For Large ONIX Files

When parsing larger ONIX files (typically anything greater than 250 MB), it's strongly encouraged to use the OnixLegacyPlusParser class (for ONIX 2.1) and the OnixPlusParser class (for ONIX 3.0). These two classes are used just like the OnixLegacyParser and OnixParser classes, and they will help the user to avoid out-of-memory exceptions.

Notes

There is one caveat to know before using any of the Parsers: the ONIX-Data project does perform non-optional preprocessing on the ONIX file before doing any actual parsing. These changes are merely real-world substitutions for ONIX encodings (found in the ONIX DTD), which is the same result for the output when parsing with a DTD. These non-optional replacements actually change the file itself, and it can take a few minutes to finish (like 6-8 minutes per 400 MB), depending on the machine's specs. So, if you value the original copy of your ONIX file (i.e., with non-standard ONIX encodings), be sure to create a backup copy beforehand.

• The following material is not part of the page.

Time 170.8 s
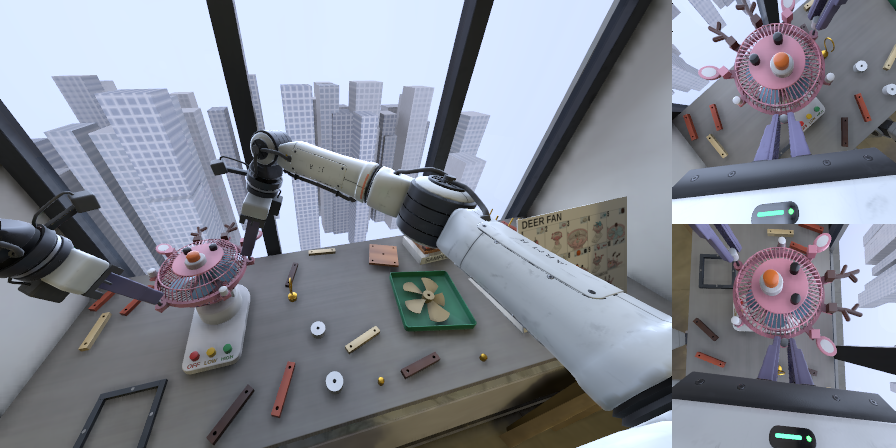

The Parsers also have an optional preprocessing step (invoked via the constructor), which will perform other friendly edits (like removing misformed HTML encodings, etc.) that will clean the file of any suspicious characters. These characters can cause the Microsoft XML libraries to throw an exception.

If you would like to become better acquainted with legacy format of the ONIX standard, you can find documentation and relevant files (XSDs, DTDs, etc.) on the archive page of EDITEUR.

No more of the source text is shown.